Jacob Andreas himself notes that RLCR "is far from solving the problem" and there's room to better align external expressions of certainty with internal representations of confidence. So even the trained version has a gap between stated and felt uncertainty. The prompted version will have a bigger gap.

The thing that actually concerns me: prompting for confidence scores might produce worse calibration than just letting the model answer naturally. There's decent evidence that when you force models to verbalize confidence, they anchor on round numbers and produce overconfident estimates. The RLCR paper works because the Brier score reward jointly optimizes answer correctness and confidence calibration — the model gets penalized for being miscalibrated during training. Your prompted version has no such penalty signal.

What I'd actually recommend instead

Rather than trying to replicate Multi-Answer RL through prompting (which is like trying to replicate weight training through visualization), consider:

Use the structural format (multiple hypotheses + confidence) but don't trust the confidence numbers literally. Treat them as ordinal rankings, not calibrated probabilities.
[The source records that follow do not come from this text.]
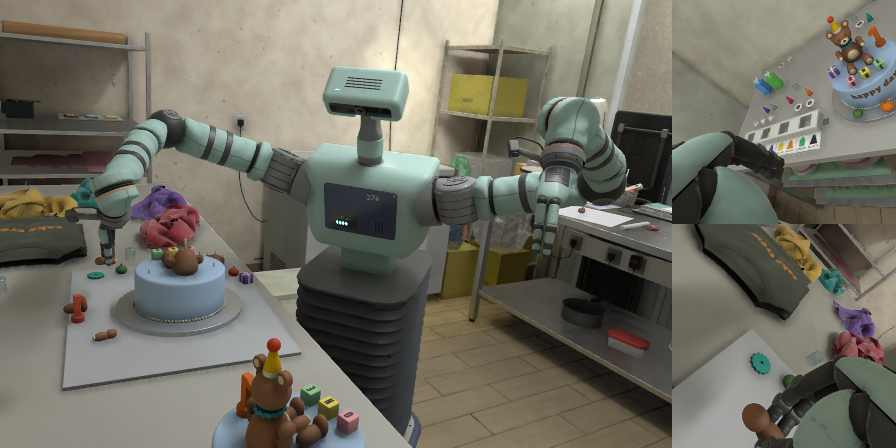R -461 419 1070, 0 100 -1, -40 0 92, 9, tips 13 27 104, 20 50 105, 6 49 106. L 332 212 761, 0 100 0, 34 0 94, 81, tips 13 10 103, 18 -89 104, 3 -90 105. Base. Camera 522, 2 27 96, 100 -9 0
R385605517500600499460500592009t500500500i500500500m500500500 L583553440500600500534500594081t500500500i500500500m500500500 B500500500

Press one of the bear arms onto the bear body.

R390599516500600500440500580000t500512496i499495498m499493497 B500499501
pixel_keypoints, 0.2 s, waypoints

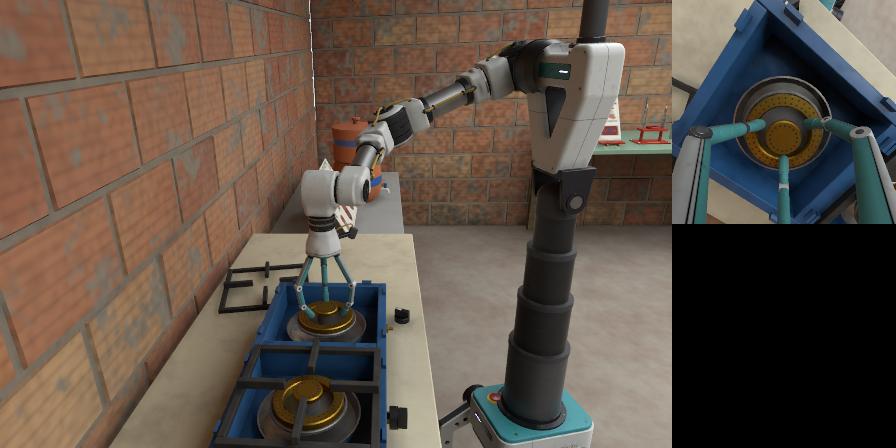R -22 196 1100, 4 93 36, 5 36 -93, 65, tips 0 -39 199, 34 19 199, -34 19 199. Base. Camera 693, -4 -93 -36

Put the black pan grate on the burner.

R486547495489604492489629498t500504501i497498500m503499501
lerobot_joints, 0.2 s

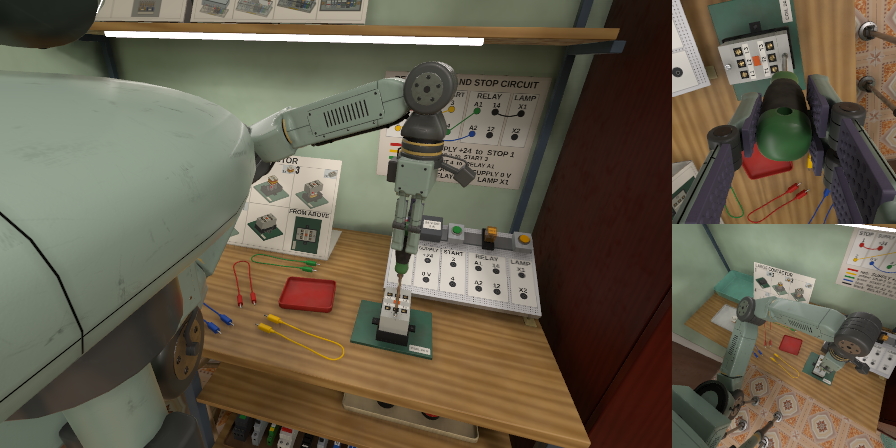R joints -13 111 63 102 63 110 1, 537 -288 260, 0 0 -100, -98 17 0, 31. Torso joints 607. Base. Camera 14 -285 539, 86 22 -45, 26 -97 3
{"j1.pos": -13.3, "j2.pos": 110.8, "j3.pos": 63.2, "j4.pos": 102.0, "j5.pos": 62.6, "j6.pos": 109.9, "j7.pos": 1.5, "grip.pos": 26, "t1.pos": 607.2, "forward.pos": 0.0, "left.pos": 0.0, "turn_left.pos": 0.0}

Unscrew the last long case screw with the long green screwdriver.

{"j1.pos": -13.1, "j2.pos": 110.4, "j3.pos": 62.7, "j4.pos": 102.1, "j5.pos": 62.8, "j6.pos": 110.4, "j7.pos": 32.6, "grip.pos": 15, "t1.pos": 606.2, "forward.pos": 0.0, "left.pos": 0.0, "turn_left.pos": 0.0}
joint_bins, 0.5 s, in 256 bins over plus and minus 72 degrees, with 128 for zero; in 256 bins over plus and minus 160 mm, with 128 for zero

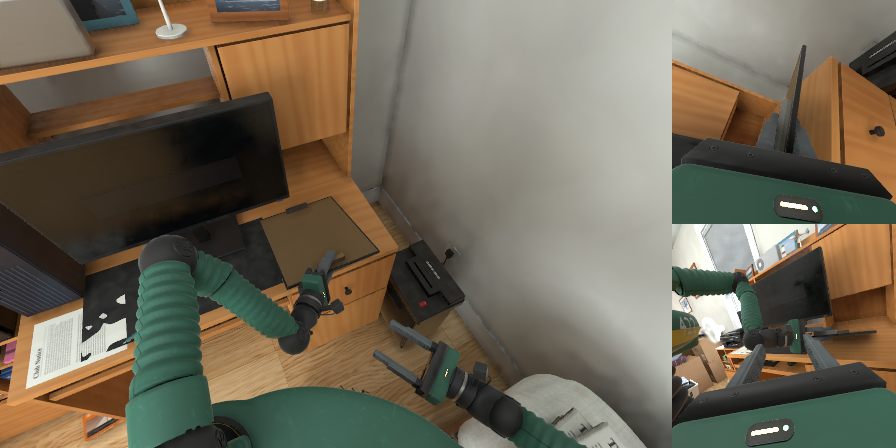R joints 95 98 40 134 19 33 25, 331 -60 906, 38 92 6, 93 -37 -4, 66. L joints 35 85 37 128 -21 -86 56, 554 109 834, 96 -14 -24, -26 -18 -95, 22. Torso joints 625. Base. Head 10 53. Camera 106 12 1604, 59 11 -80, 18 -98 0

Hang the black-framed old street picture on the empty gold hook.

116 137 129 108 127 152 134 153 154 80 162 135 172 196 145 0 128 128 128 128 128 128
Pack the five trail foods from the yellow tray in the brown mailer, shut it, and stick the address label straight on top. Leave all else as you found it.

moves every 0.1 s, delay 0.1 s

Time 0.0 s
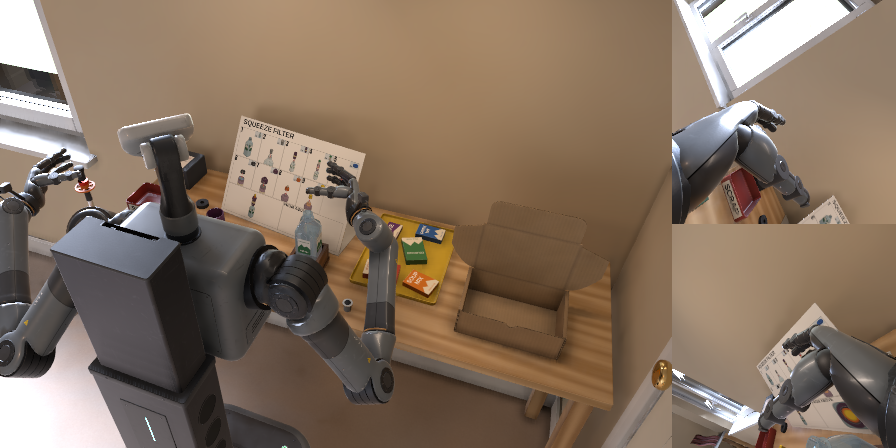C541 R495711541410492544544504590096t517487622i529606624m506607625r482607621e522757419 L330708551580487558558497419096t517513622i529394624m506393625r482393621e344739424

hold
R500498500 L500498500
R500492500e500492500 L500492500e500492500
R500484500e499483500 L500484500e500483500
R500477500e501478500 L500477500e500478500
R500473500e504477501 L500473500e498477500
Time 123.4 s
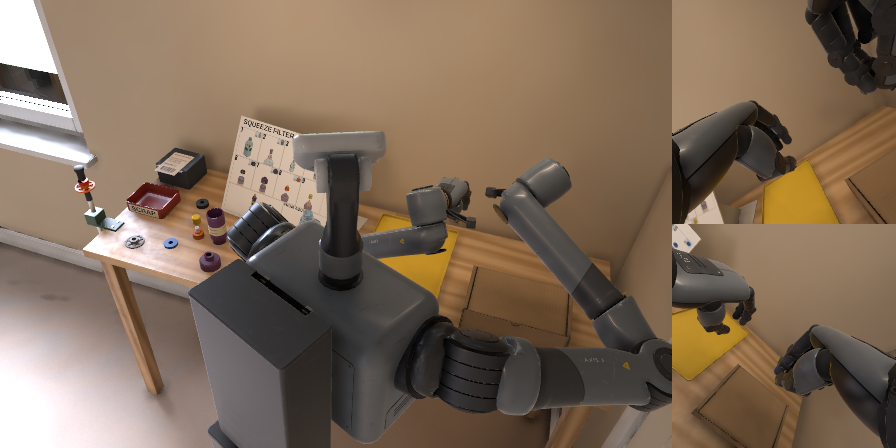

The biggest win is probably just the "reason across hypotheses jointly" instruction. That's the behavioral change most likely to survive the prompt-vs-training gap.

Pair it with your existing "push back" instruction — the multi-hypothesis framing gives me (Claude) explicit permission to say "actually hypothesis 2 might be stronger than what you assumed."

If you want actual calibration, you'd need to do what RLCR does at inference time: confidence-weighted majority voting across multiple samples — i.e., literally sample me multiple times and aggregate. Which is... expensive but real.

Want me to draft a tighter version of the prompt text that integrates with your existing user preferences? I could also look at what your current instructions are doing and flag where they might conflict with this.